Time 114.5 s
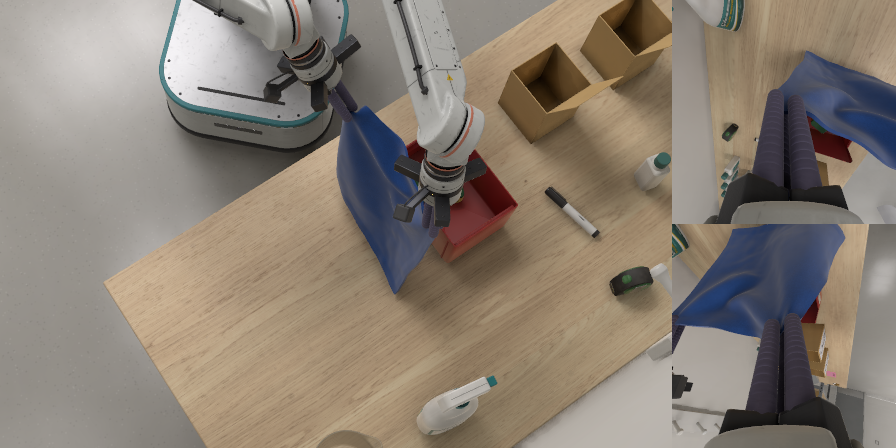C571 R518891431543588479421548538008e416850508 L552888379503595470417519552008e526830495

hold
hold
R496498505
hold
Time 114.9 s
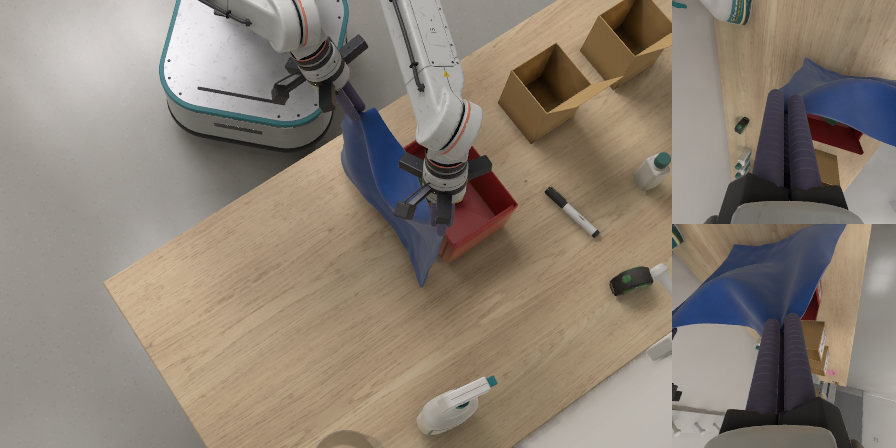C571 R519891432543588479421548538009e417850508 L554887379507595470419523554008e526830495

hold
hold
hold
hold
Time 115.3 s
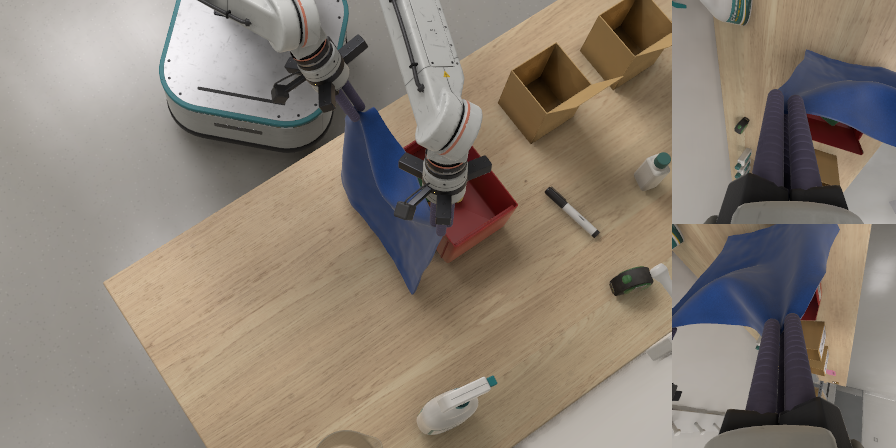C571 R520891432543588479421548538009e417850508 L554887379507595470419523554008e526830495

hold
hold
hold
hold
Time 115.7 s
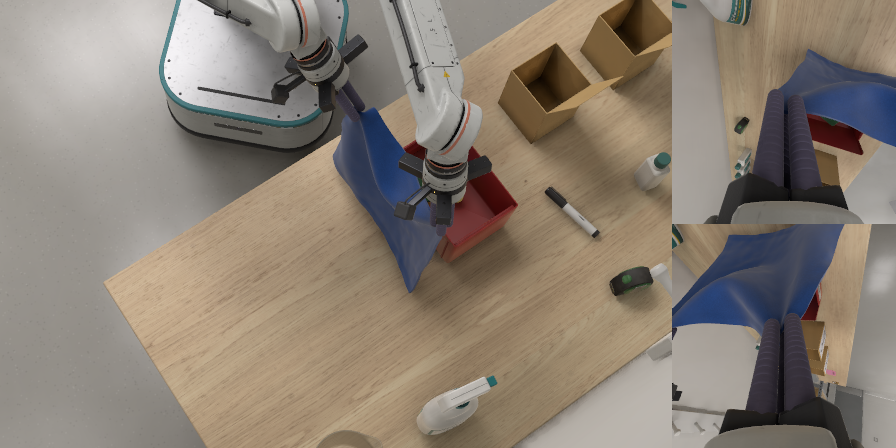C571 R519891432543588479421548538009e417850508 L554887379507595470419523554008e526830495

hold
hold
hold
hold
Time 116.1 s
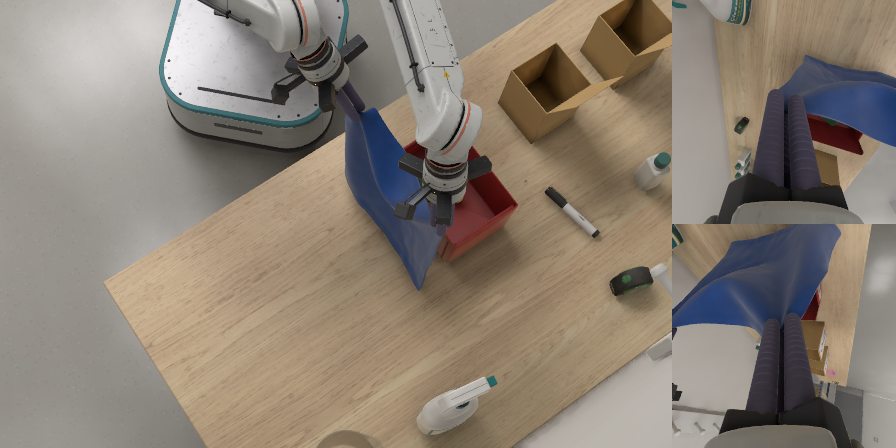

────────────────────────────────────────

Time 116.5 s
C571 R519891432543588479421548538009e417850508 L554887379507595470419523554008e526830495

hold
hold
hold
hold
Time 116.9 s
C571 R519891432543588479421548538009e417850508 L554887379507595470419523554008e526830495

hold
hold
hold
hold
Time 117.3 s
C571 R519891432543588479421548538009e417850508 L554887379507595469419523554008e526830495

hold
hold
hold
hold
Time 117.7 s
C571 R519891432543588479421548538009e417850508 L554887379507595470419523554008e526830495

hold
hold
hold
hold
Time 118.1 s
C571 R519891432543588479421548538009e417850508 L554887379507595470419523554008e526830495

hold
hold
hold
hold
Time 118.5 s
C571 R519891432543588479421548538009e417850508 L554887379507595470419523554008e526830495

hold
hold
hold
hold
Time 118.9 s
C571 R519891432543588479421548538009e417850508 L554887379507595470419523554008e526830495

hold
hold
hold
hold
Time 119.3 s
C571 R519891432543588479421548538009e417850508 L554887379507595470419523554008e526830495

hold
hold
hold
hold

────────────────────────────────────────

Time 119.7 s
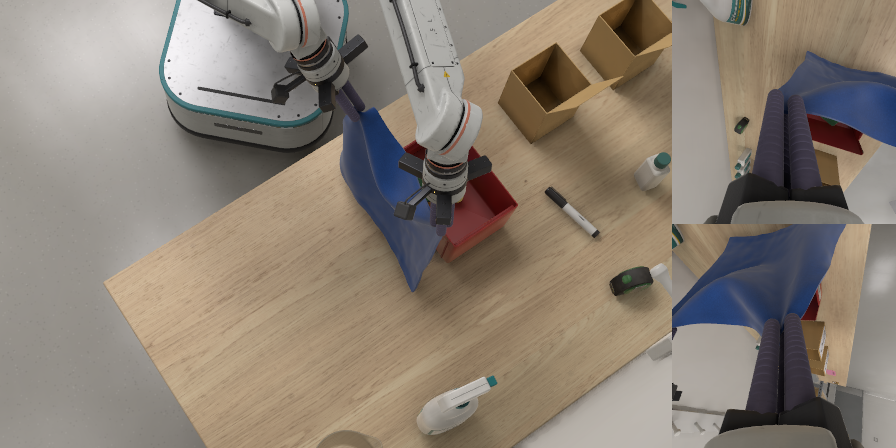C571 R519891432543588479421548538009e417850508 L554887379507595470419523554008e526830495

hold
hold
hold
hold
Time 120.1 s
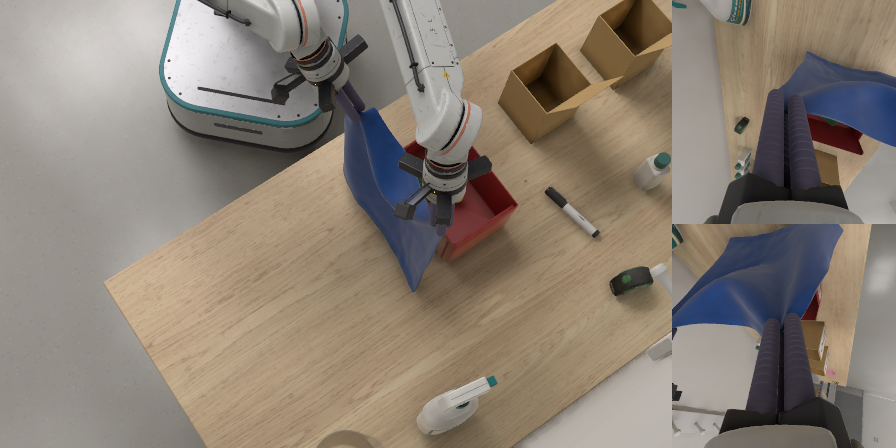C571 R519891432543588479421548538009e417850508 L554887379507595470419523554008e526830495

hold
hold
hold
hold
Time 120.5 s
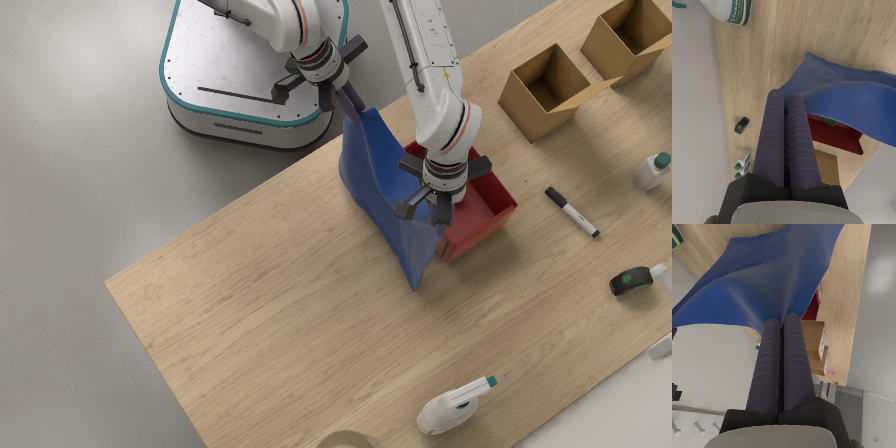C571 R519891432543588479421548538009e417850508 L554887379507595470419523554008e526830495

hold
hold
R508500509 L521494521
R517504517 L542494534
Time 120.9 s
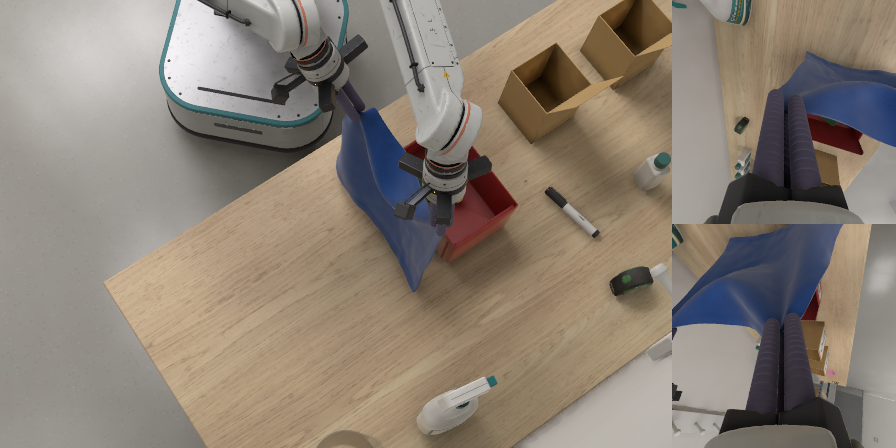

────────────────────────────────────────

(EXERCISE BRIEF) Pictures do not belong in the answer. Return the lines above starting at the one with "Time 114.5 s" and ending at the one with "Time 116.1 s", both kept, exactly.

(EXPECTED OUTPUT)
Time 114.5 s
C571 R518891431543588479421548538008e416850508 L552888379503595470417519552008e526830495

hold
hold
R496498505
hold
Time 114.9 s
C571 R519891432543588479421548538009e417850508 L554887379507595470419523554008e526830495

hold
hold
hold
hold
Time 115.3 s
C571 R520891432543588479421548538009e417850508 L554887379507595470419523554008e526830495

hold
hold
hold
hold
Time 115.7 s
C571 R519891432543588479421548538009e417850508 L554887379507595470419523554008e526830495

hold
hold
hold
hold
Time 116.1 s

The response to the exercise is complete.